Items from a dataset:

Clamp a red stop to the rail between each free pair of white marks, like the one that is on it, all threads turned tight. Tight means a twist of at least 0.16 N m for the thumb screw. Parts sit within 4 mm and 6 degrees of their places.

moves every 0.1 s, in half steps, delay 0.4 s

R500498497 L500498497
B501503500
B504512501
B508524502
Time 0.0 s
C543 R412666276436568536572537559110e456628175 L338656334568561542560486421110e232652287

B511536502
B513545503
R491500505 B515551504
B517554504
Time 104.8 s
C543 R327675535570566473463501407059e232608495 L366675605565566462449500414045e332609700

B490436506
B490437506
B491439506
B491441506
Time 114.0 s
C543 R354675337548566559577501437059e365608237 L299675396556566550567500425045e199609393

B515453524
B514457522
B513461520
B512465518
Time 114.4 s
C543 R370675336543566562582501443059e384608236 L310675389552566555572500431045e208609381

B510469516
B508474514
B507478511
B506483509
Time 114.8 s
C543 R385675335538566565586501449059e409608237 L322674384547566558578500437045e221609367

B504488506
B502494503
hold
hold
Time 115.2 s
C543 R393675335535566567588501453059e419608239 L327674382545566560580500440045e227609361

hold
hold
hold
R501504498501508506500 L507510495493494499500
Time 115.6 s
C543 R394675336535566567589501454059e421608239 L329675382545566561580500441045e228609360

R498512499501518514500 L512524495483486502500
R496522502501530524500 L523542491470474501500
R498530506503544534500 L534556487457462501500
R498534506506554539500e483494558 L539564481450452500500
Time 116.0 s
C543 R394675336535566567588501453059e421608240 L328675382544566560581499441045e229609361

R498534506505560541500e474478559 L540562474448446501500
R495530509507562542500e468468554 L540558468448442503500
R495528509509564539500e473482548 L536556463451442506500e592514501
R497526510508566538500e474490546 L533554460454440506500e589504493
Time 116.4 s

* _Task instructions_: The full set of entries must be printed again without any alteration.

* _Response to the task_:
Clamp a red stop to the rail between each free pair of white marks, like the one that is on it, all threads turned tight. Tight means a twist of at least 0.16 N m for the thumb screw. Parts sit within 4 mm and 6 degrees of their places.

moves every 0.1 s, in half steps, delay 0.4 s

R500498497 L500498497
B501503500
B504512501
B508524502
Time 0.0 s
C543 R412666276436568536572537559110e456628175 L338656334568561542560486421110e232652287

B511536502
B513545503
R491500505 B515551504
B517554504
Time 104.8 s
C543 R327675535570566473463501407059e232608495 L366675605565566462449500414045e332609700

B490436506
B490437506
B491439506
B491441506
Time 114.0 s
C543 R354675337548566559577501437059e365608237 L299675396556566550567500425045e199609393

B515453524
B514457522
B513461520
B512465518
Time 114.4 s
C543 R370675336543566562582501443059e384608236 L310675389552566555572500431045e208609381

B510469516
B508474514
B507478511
B506483509
Time 114.8 s
C543 R385675335538566565586501449059e409608237 L322674384547566558578500437045e221609367

B504488506
B502494503
hold
hold
Time 115.2 s
C543 R393675335535566567588501453059e419608239 L327674382545566560580500440045e227609361

hold
hold
hold
R501504498501508506500 L507510495493494499500
Time 115.6 s
C543 R394675336535566567589501454059e421608239 L329675382545566561580500441045e228609360

R498512499501518514500 L512524495483486502500
R496522502501530524500 L523542491470474501500
R498530506503544534500 L534556487457462501500
R498534506506554539500e483494558 L539564481450452500500
Time 116.0 s
C543 R394675336535566567588501453059e421608240 L328675382544566560581499441045e229609361

R498534506505560541500e474478559 L540562474448446501500
R495530509507562542500e468468554 L540558468448442503500
R495528509509564539500e473482548 L536556463451442506500e592514501
R497526510508566538500e474490546 L533554460454440506500e589504493
Time 116.4 s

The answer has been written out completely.